L'authentique cinéphilie, si l'on en croit la terminaison, serait de tomber amoureux d'objets filmiques. "Drôle d'élucubration!" s'exclameront certains en lisant ces lignes cachant leur étonnement derrière un sourire narquois. A ces gens, je laisse la satisfaction de négliger le pouvoir du Cinéma. Mais cela ne m'empêchera pas de le clamer haut et fort : "Mon amour pour Lost In Translation est bien réel!" Car comme l'amour, mon attachement à ce film ne s'explique pas. Bien sûr, il sera toujours possible de poser des mots, de chercher au fin fond de nous-même le pourquoi du comment, afin d'expliquer un tel phénomène, mais il n'en demeure pas moins que l'essentiel ne peut-être capter par des mots, que cette essence est étrangère à toute logique, et que seul une rencontre avec cet être/chose permet d'en saisir la nature.
Une rencontre. C'est justement le sujet, aussi banal soit-il, à partir duquel Sofia Coppola débute dans sa belle entreprise de création. Combien de fois ce large et abondant canevas aura-t-il été utilisé dans l'histoire du cinéma? Et combien de fois aura-t-il été servi à la même sauce? Car si la rencontre amoureuse affecte tendrement les scénaristes, la plupart du temps, elle ne stimule en rien leur imagination trop souvent indolente. Ainsi, les films se suivent et se ressemblent, en s'empêtrant sans cesse dans les mêmes clichés, se gargarisant de leurs facultés à les rendre toujours plus niais et dégoulinant de bons sentiments dénaturés.
Lost in Translation peut se vanter de façonner l'histoire qu'il raconte sans jamais tomber dans la paresse ou la facilité scénaristique et formelle.
Certes la fable est composée tout en simplicité. Mais tout bon cinéaste le sait, ce n'est pas de la complexité que naissent les émotions.
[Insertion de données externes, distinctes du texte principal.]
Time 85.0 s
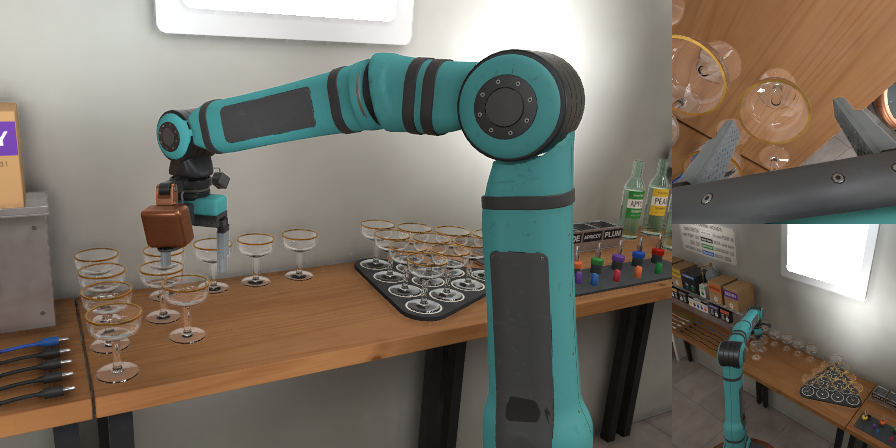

Ici, tout se ressent et c'est là que se situe la force du film.
Lorsque les protagonistes déambulent dans les rues vespérales de la ville, prisonniers d'hypnotiques néons lumineux dont la danse psychédélique échappe à toute compréhension, lorsqu'ils se faufilent à travers cette masse de gens inaccessibles, Sofia Coppola, tout en signifiant la rupture des personnages avec un environnement qu'ils ne connaissent pas, parvient à instiguer une poésie mélancolique à sa toile de fond, en s'appuyant également sur des thèmes musicaux à caractère triste et nostalgique. De ce fait, une ambiance inoubliable jaillit du coeur même de la pellicule.
Mais que serait-il advenu de cette atmosphère si celle-ci s'était retrouvée dépourvue de la relation qui unît nos deux acteurs? Pas grand chose sans doute.
Car comme le paragraphe ci-dessus le laissait entendre, la relation décrite par Sofia et sa clique de scénaristes, outrepasse les clichés pour devenir une authentique histoire d'amour. Aucun détail n'est laissé au hasard, chaque action, aussi bête soit-elle, trouve son importance dans la toile relationnel que vont tissés nos deux personnages. De cette façon, une séance de Karaoké devient un flirt subtil à la puissance érotique inimaginable au premier abord, Scarlett étendue sur le lit en position foetale à côté de Bill Murray, une scène exempte de contact charnel qui en dit plus long que n'importe quelle autre. Tout est dans le non-dit, dans la suggestion. Par ailleurs, le casting composé par Scarlett Johannson et Bill Murray semble seoir parfaitement à l'esprit du métrage. A mes yeux, il ne fait aucun doute que leur collaboration aura été à l'origine du meilleur duo apparu à l'écran. Naturels, sympathiques, charmants, charismatique, émouvants, ces acteurs ont toutes les qualités requises pour un tel film...et surtout ils se complètent bien.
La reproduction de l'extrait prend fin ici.